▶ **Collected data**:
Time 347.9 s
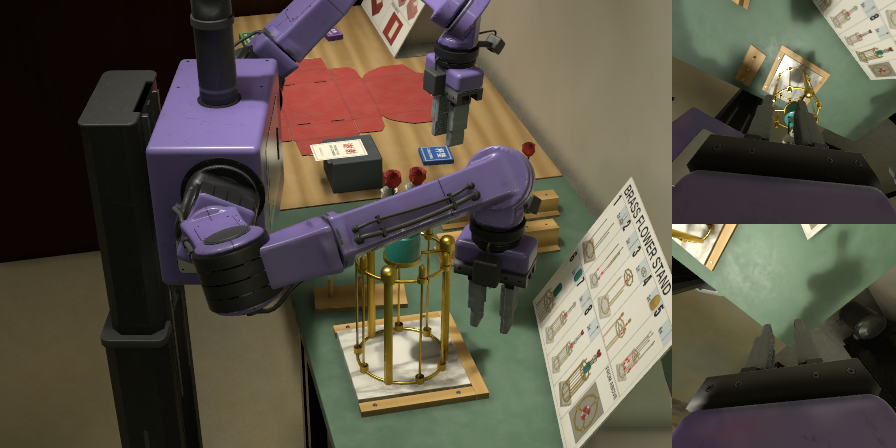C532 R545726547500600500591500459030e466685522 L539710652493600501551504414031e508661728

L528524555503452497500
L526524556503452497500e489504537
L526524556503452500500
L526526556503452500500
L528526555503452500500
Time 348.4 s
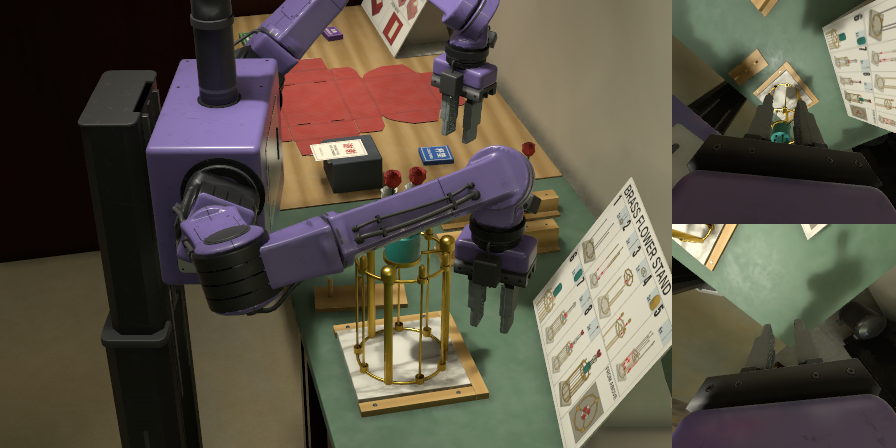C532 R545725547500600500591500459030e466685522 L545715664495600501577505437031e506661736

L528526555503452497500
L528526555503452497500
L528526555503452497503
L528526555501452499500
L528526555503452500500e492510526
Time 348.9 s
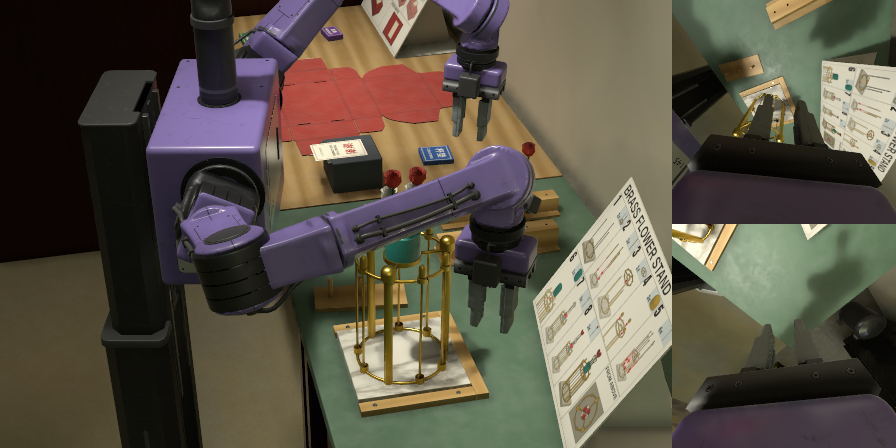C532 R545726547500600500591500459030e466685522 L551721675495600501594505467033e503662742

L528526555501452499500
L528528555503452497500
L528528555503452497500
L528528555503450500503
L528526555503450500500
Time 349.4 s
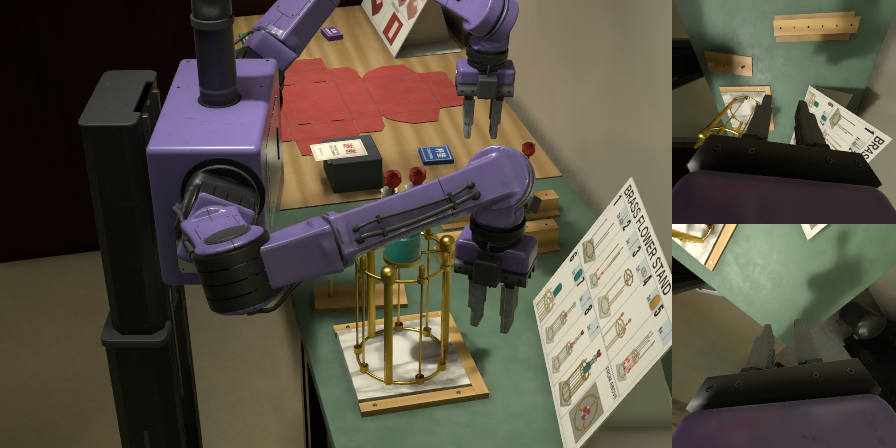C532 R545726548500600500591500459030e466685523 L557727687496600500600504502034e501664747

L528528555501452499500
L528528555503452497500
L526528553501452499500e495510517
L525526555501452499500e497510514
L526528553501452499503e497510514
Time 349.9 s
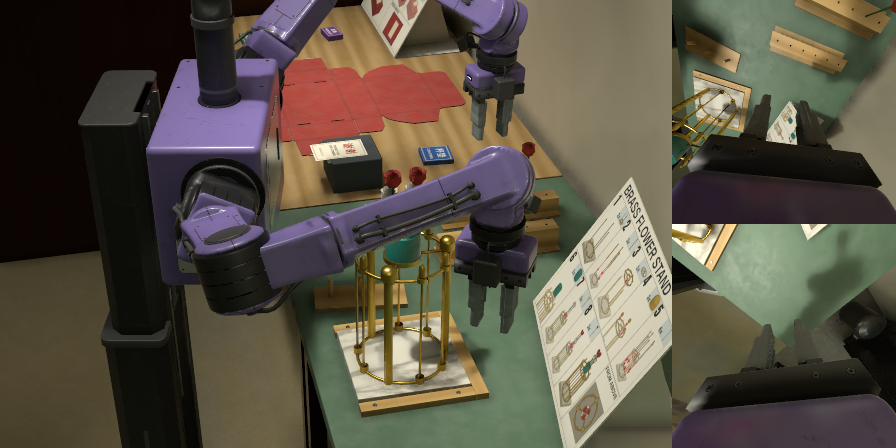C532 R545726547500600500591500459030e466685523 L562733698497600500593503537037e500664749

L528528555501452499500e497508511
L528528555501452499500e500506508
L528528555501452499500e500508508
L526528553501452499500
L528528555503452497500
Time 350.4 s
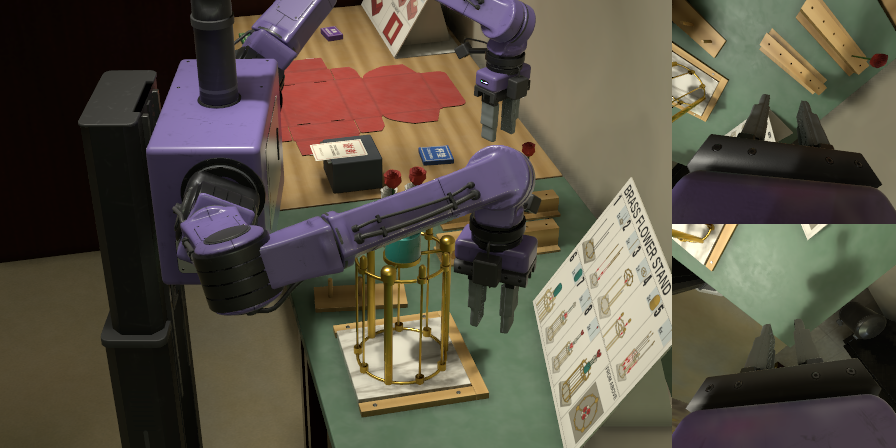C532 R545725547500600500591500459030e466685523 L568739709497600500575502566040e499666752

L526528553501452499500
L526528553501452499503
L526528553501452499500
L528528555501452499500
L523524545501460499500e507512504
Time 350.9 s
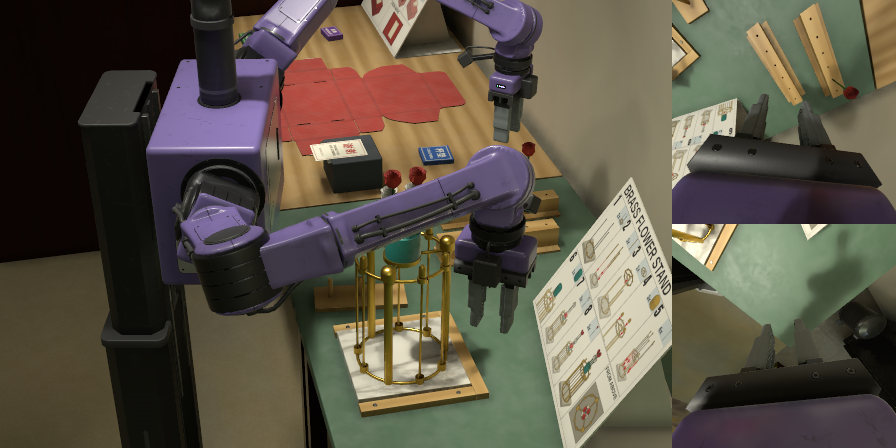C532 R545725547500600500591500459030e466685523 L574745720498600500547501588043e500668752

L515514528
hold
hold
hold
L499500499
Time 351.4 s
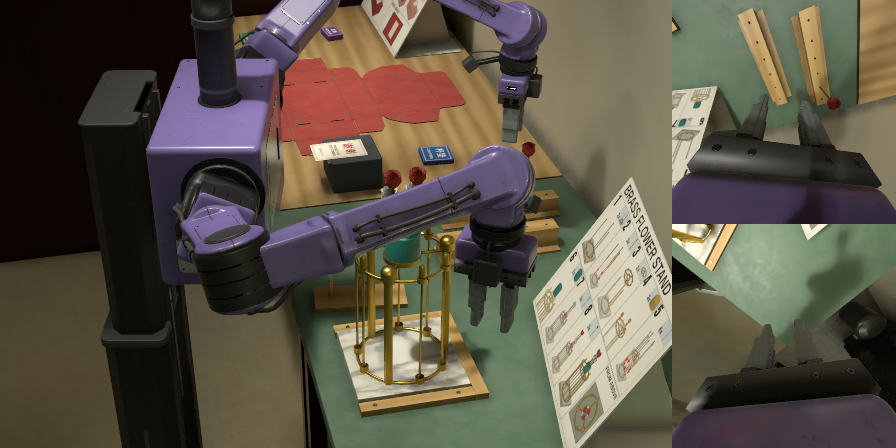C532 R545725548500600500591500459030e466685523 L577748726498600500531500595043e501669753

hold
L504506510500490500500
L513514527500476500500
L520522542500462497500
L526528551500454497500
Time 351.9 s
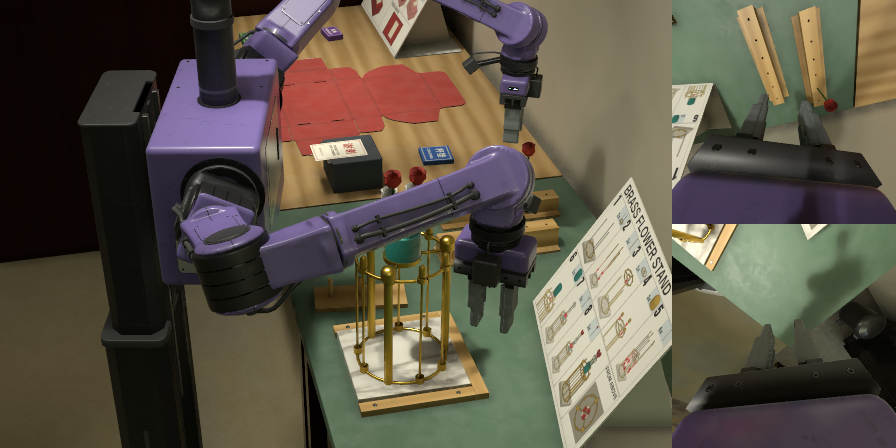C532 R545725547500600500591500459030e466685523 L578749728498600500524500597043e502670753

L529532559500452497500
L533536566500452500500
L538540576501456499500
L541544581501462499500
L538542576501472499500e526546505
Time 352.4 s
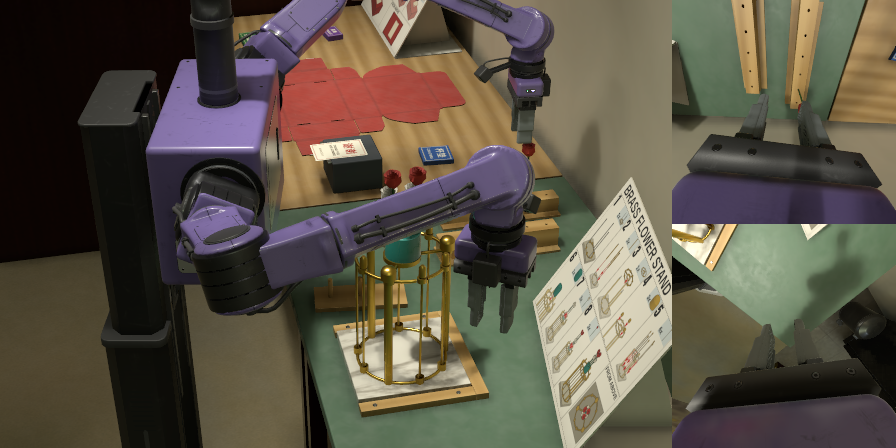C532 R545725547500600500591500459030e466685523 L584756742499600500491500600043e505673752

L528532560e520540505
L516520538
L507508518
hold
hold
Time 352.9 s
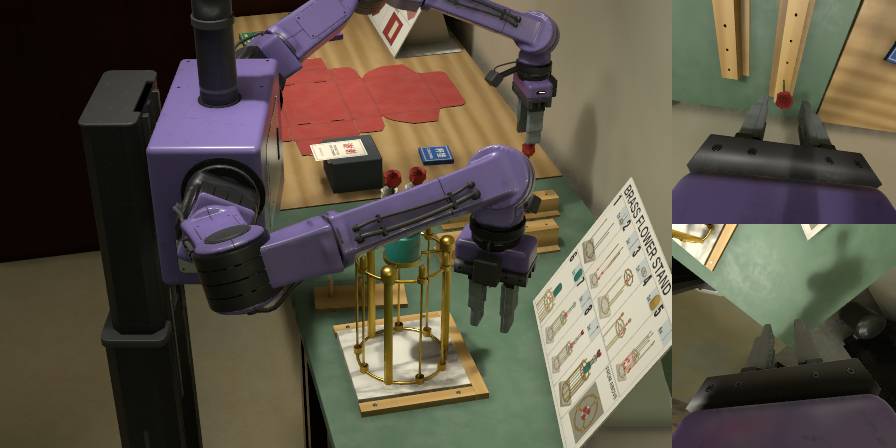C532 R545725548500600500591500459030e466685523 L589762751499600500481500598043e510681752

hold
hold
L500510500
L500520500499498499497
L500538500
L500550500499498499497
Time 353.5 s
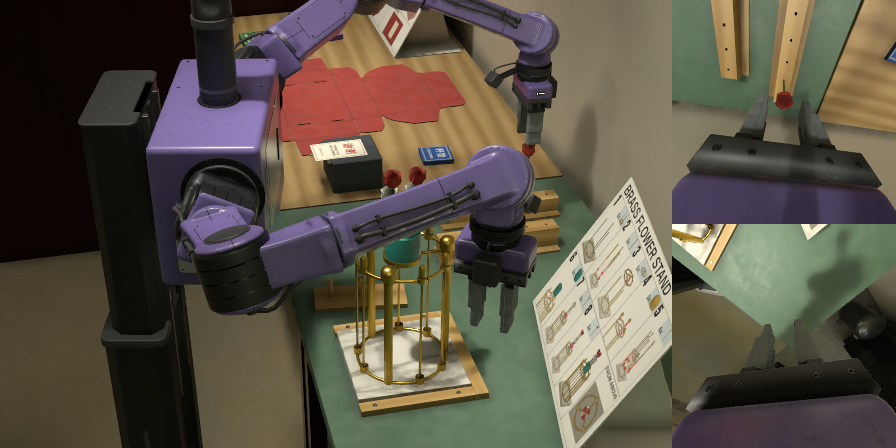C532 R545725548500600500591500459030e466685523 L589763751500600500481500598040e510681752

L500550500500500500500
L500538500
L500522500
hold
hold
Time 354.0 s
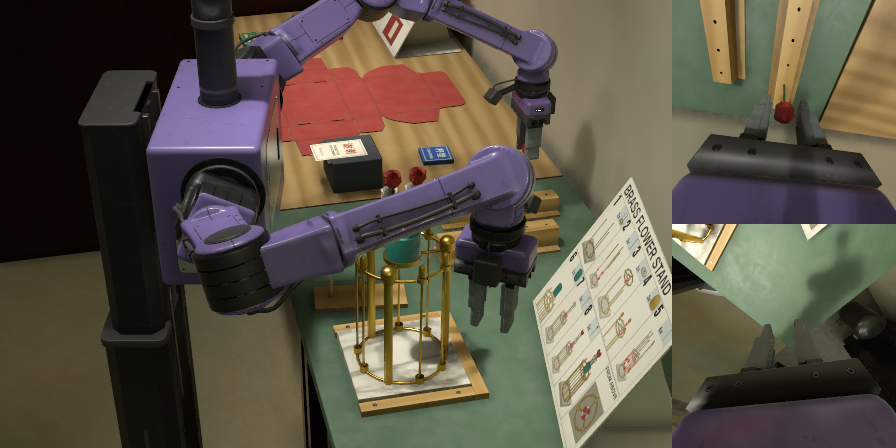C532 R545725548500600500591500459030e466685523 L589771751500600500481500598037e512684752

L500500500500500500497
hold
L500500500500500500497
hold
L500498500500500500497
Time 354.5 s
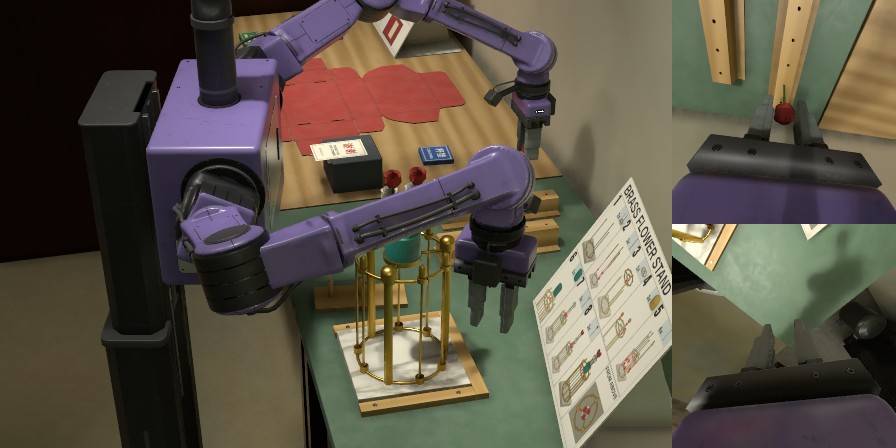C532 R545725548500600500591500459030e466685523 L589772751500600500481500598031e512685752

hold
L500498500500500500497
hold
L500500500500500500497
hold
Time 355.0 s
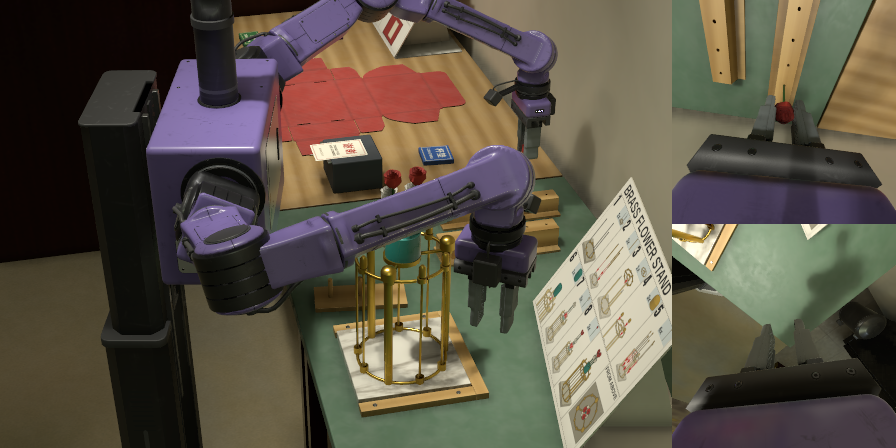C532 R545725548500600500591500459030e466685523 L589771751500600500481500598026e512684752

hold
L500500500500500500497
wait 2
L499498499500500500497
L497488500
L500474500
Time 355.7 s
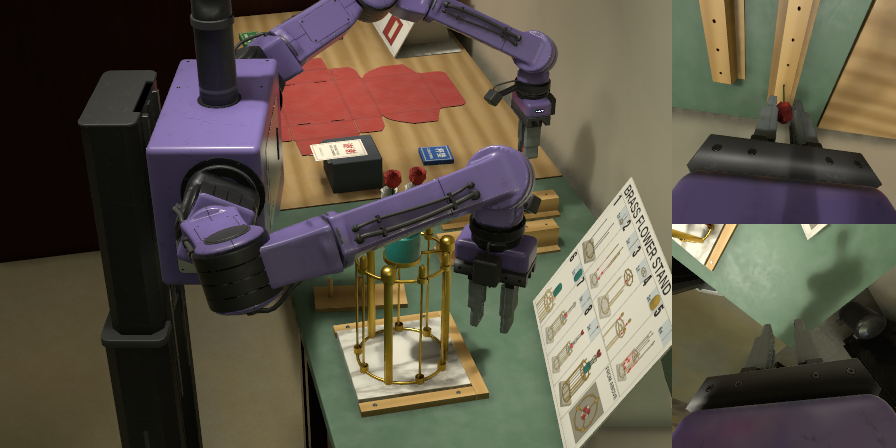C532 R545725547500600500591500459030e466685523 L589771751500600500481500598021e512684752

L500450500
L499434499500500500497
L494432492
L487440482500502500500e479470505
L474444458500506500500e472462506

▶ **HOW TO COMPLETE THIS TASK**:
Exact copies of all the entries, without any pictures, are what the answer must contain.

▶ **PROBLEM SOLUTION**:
Time 347.9 s
C532 R545726547500600500591500459030e466685522 L539710652493600501551504414031e508661728

L528524555503452497500
L526524556503452497500e489504537
L526524556503452500500
L526526556503452500500
L528526555503452500500
Time 348.4 s
C532 R545725547500600500591500459030e466685522 L545715664495600501577505437031e506661736

L528526555503452497500
L528526555503452497500
L528526555503452497503
L528526555501452499500
L528526555503452500500e492510526
Time 348.9 s
C532 R545726547500600500591500459030e466685522 L551721675495600501594505467033e503662742

L528526555501452499500
L528528555503452497500
L528528555503452497500
L528528555503450500503
L528526555503450500500
Time 349.4 s
C532 R545726548500600500591500459030e466685523 L557727687496600500600504502034e501664747

L528528555501452499500
L528528555503452497500
L526528553501452499500e495510517
L525526555501452499500e497510514
L526528553501452499503e497510514
Time 349.9 s
C532 R545726547500600500591500459030e466685523 L562733698497600500593503537037e500664749

L528528555501452499500e497508511
L528528555501452499500e500506508
L528528555501452499500e500508508
L526528553501452499500
L528528555503452497500
Time 350.4 s
C532 R545725547500600500591500459030e466685523 L568739709497600500575502566040e499666752

L526528553501452499500
L526528553501452499503
L526528553501452499500
L528528555501452499500
L523524545501460499500e507512504
Time 350.9 s
C532 R545725547500600500591500459030e466685523 L574745720498600500547501588043e500668752

L515514528
hold
hold
hold
L499500499
Time 351.4 s
C532 R545725548500600500591500459030e466685523 L577748726498600500531500595043e501669753

hold
L504506510500490500500
L513514527500476500500
L520522542500462497500
L526528551500454497500
Time 351.9 s
C532 R545725547500600500591500459030e466685523 L578749728498600500524500597043e502670753

L529532559500452497500
L533536566500452500500
L538540576501456499500
L541544581501462499500
L538542576501472499500e526546505
Time 352.4 s
C532 R545725547500600500591500459030e466685523 L584756742499600500491500600043e505673752

L528532560e520540505
L516520538
L507508518
hold
hold
Time 352.9 s
C532 R545725548500600500591500459030e466685523 L589762751499600500481500598043e510681752

hold
hold
L500510500
L500520500499498499497
L500538500
L500550500499498499497
Time 353.5 s
C532 R545725548500600500591500459030e466685523 L589763751500600500481500598040e510681752

L500550500500500500500
L500538500
L500522500
hold
hold
Time 354.0 s
C532 R545725548500600500591500459030e466685523 L589771751500600500481500598037e512684752

L500500500500500500497
hold
L500500500500500500497
hold
L500498500500500500497
Time 354.5 s
C532 R545725548500600500591500459030e466685523 L589772751500600500481500598031e512685752

hold
L500498500500500500497
hold
L500500500500500500497
hold
Time 355.0 s
C532 R545725548500600500591500459030e466685523 L589771751500600500481500598026e512684752

hold
L500500500500500500497
wait 2
L499498499500500500497
L497488500
L500474500
Time 355.7 s
C532 R545725547500600500591500459030e466685523 L589771751500600500481500598021e512684752

L500450500
L499434499500500500497
L494432492
L487440482500502500500e479470505
L474444458500506500500e472462506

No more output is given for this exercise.